3) migrate traffic to the new api endpoint
4) EOL the old api endpoint
When you think about it, it's the only way to do it and cipher negotiation is only masking steps 1-4 (i.e doing it for you, but in an opaque way)
Helping developers avoid the pitfalls of cryptography is the main problem we at Tozny (http://tozny.com) are trying to solve.
We found that there is so much mis-information available online it's too easy to shoot yourself in the foot with cryptography so we're trying to make tools that make strong crypto easy to implement.
Cryptography is so very easy to get wrong. This is the kind of thing that should be outsourced to someone who only does this and is known to do it well and with known and trusted algorithms.
Designing cryptographic libraries should definitely be left to cryptographers. However, the information here also seems pretty useful for the programmers using those libraries.
This is not about coding AES, it's about designing APIs for cryptographic libraries. If you're a programmer using those APIs, it would be helpful to know whether they're well-designed, and what pitfalls might be there if they're not.
"Security at the expense of usability, comes at the expense of security."
Misuse-resistant cryptography API design is a particular hobby horse of mine. (My other hobby horse is software update security.)
A lot of the arguments in favor of cipher agility (a.k.a. runtime negotiation and risk of downgrade attacks) come from well-intended people who haven't internalized the past few decades of real world cryptographic failures.

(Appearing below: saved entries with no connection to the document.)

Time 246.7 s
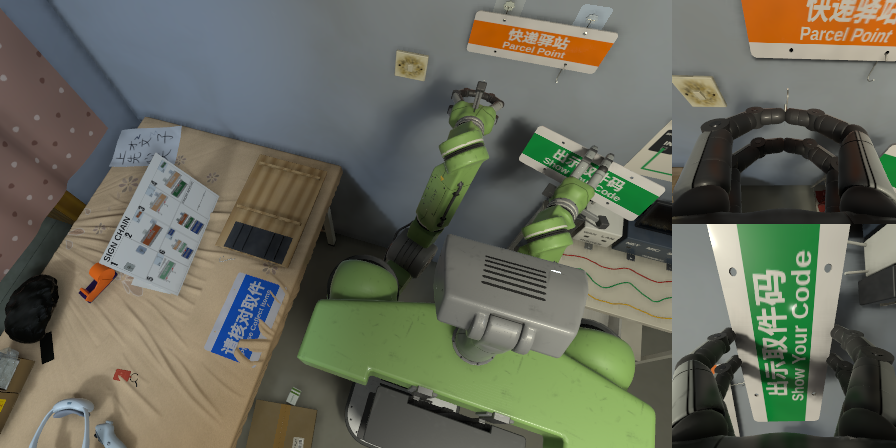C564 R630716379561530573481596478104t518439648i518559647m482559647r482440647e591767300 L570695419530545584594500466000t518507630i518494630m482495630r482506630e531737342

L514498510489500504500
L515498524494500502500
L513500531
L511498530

I liken it to building a brick wall that's expected to hold up a roof.
Would you rather have a wall made by carefully placing bricks and mortar in place once, and if need be, rebuild the brick wall later with better materials?
Or would a lattice of mortar that lets you hot-swap bricks as needed be a preferable design?

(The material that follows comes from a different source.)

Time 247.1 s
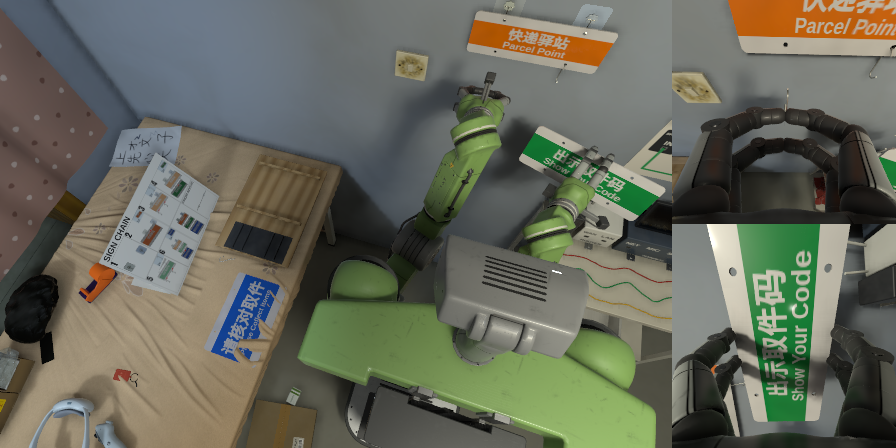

The first one is versioned protocols. The latter is what keeps people typing AES into their code.
Some of the problems that invariably crops up with libraries that hide implementation details:
a. If the algorithms ever need swapping, you might not even find out because your code compiles cleanly (assuming you don't obsessively read changelogs for libraries); only when you go live after the update you see that suddenly all data is garbled and spend a few hours debugging in your own code. How do you replace what's inside something like crypto_box while also breaking existing implementations so that they don't even build?

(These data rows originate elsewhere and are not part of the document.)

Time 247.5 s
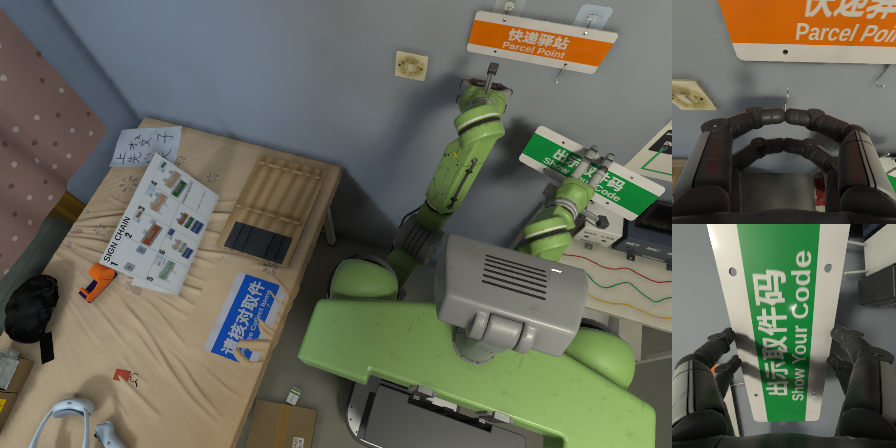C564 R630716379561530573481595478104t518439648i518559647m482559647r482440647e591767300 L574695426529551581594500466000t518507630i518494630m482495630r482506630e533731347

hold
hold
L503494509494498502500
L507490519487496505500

b. Interoperability across programming languages becomes difficult. AES-256-CTR with HMAC-SHA256 authentication is something you can scramble to get algorithms together because you know them. But crypto_box is just opaque; you'll be stuck reading source code and shoddily porting it to $language_that_you_must_use because policy or technical requirements or whatever dictate you must not use native extensions to bind to your library of choice. If your library of choice is also not written in C (though libsodium, which is what the presented library wraps, is), but rather in Java or some other even higher level language, you'll be completely locked in a monoculture and dependent on that particular library.
They mean well, but the interoperability problem seems to a very unsolved problem. The modern non-FIPS world appears to slowly be gravitating towards de-facto standardizing libsodium, though.